Ants! Run for your lives! Or, perhaps, are ants the key players in the Hydrogen Economy?

Although they will not know it, when the world finally moves off petroleum completely, we may have the ants to thank.

Formica, as ants were known by the Romans (yes, formica, but not the flooring material) — when squashed, emit a characteristic odor and that’s formic acid.

That we know so much about it is thanks to the fact that medieval chemists had access to so many ants. Says something about the connection between sanitation in the Middle Ages and the cause of innovation.

So, here’s the thing. Could be that formic acid provides a vital energy storage medium for hydrogen. when H2 is used for transportation fuel.

Hydrogen’s appeal

And there’s a reason that hydrogen is getting so much attention, of late. Not just because it offers possibilities beyond petroleum.

You can travel roughly 50 miles on a kilo of hydrogen fuel, according to Toyota and based on its hydrogen fuel vehicle. The Chevy Equinox averages roughly 45. That’s about four times as far as you can travel on a kilogram of diesel, even in a lightweight vehicle. Almost 6 times as far as a kilo of gasoline can power a standard intermediate passenger vehicle.

Hydrogen’s problem

So, that’s good. But how do you store and deliver the hydrogen?

As this article notes, Storage and transportation of hydrogen is a major obstacle for its use as a fuel and this one adds that “practical hydrogen storage systems use pressurized bottles or cryogenic conditions”.

The Formic Acid, er, solution

Hold off spraying that can of RAID just yet. The ants provide us with a solution. Researchers note that “formic acid has a volumetric hydrogen density of 53 g of H2 per liter, a low-toxicity and is a liquid under ambient conditions, it is an ideal hydrogen storage material for certain applications.”

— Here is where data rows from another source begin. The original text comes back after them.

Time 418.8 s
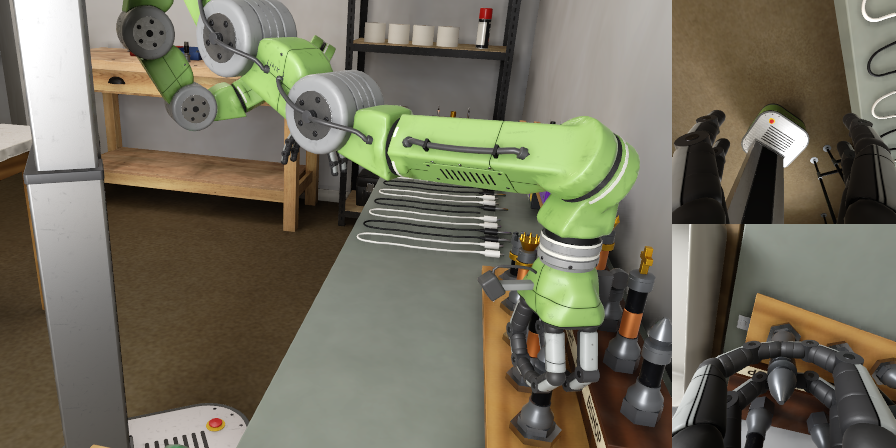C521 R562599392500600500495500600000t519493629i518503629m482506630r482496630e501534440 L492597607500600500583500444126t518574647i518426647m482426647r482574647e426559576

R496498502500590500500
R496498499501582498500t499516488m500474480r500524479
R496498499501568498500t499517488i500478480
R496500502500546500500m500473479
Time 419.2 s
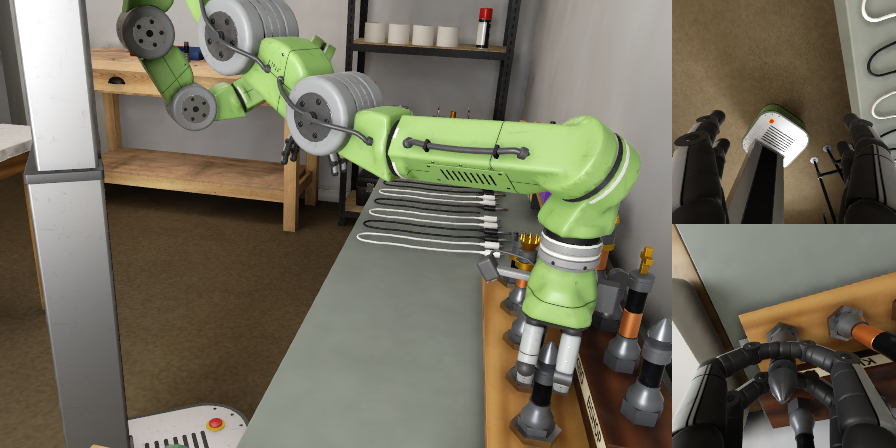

Bottom line, a 12 gallon tank would, under ambient pressure (around 15 pounds per square inch) hold around 2.5 kilograms of hydrogen, enough to power a vehicle 125 miles. And there’s a lot of room to dramatically increase that range.

How do you get the hydrogen into and out of the formic acid?

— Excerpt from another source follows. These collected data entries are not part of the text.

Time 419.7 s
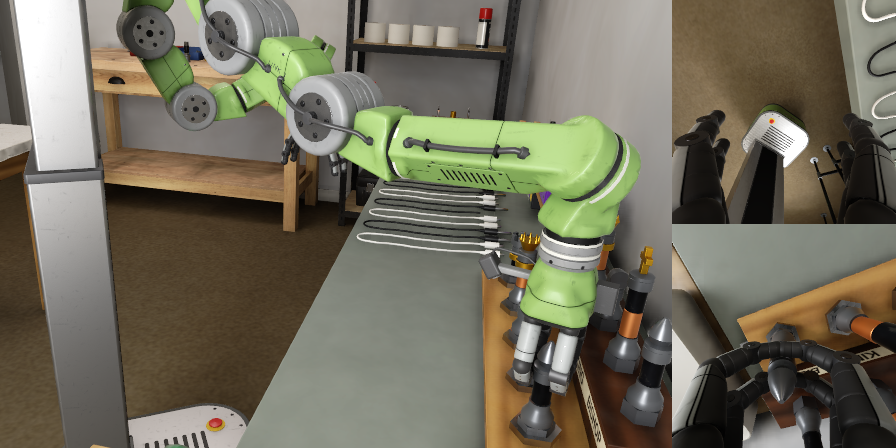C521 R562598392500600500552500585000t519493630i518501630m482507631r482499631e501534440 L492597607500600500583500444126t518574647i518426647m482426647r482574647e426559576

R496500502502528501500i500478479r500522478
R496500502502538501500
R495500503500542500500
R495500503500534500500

Chemically, the idea is simple. Add hydrogen to carbon dioxide and, presto, you have formic acid. And vice-versa. And it hasn’t been a huge challenge to separate the hydrogen out of the formic acid.

However, the trouble has been in finding catalysts that can readily overcome CO2’s thermodynamic stability, make formic acid from hydrogen and CO2 . Platinum catalysts just haven’t been working.

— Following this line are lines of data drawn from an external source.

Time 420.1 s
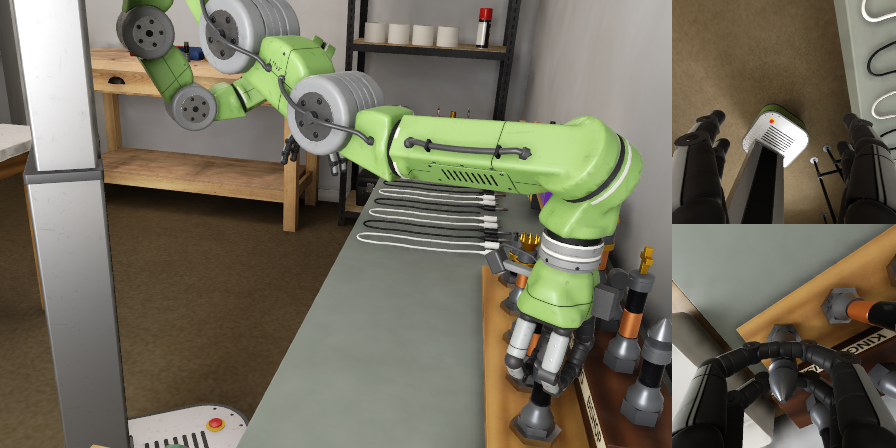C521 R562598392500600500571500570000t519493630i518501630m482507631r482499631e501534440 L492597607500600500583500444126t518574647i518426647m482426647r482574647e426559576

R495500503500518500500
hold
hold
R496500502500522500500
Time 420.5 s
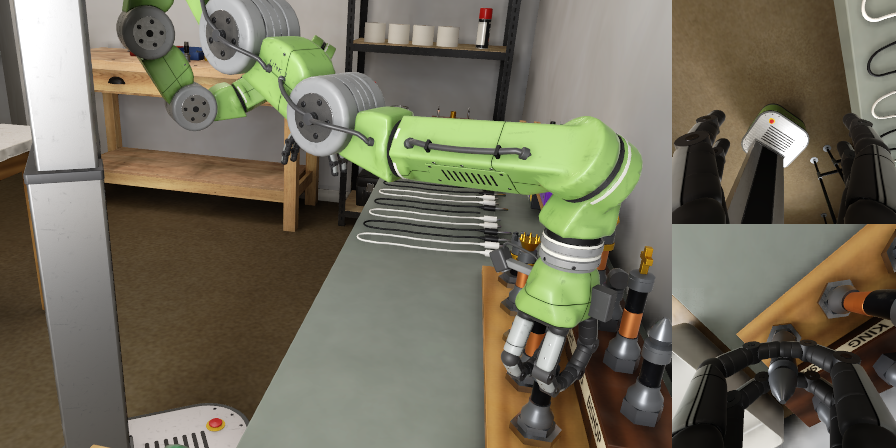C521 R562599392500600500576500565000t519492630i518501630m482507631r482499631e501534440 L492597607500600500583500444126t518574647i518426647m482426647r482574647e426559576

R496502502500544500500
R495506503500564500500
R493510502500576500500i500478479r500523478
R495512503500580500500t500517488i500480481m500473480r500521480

But this research team has found success with a ruthenium-based catalyst.

More about advances in formic acid here, here and here.

The Concept Car

A team of young scientists at Eindhoven University in The Netherlands have gone a step beyond. Based on what Phys.ORg described as “a chemical reaction, discovered last year by TU/e researchers [that] enables hydrogen and CO2 to be converted at high speed into formic acid, and vice versa,” they’ve gone and build a scale model of a vehicle.

Here it is.

Photo by Bart van Overbeeke

The Whyfore

Basically, a hydrogen car in an electric car, without the heavy, expensive and inefficient electric batteries. You get the efficiency of the electric motor, combined with the efficiency of liquid storage of energy. We profile the appeal and technologies associated with hydrogen fuel-celled vehicles here.

What’s new here?

Bottom line, hydrogen infrastructure is tough. There are a handful of hydrogen refueling stations; they can cost up to $1M each. Basically companies like Toyota have been counting on friendly governments to build them as a gift. California has been enthusiastic, but progress has been slow.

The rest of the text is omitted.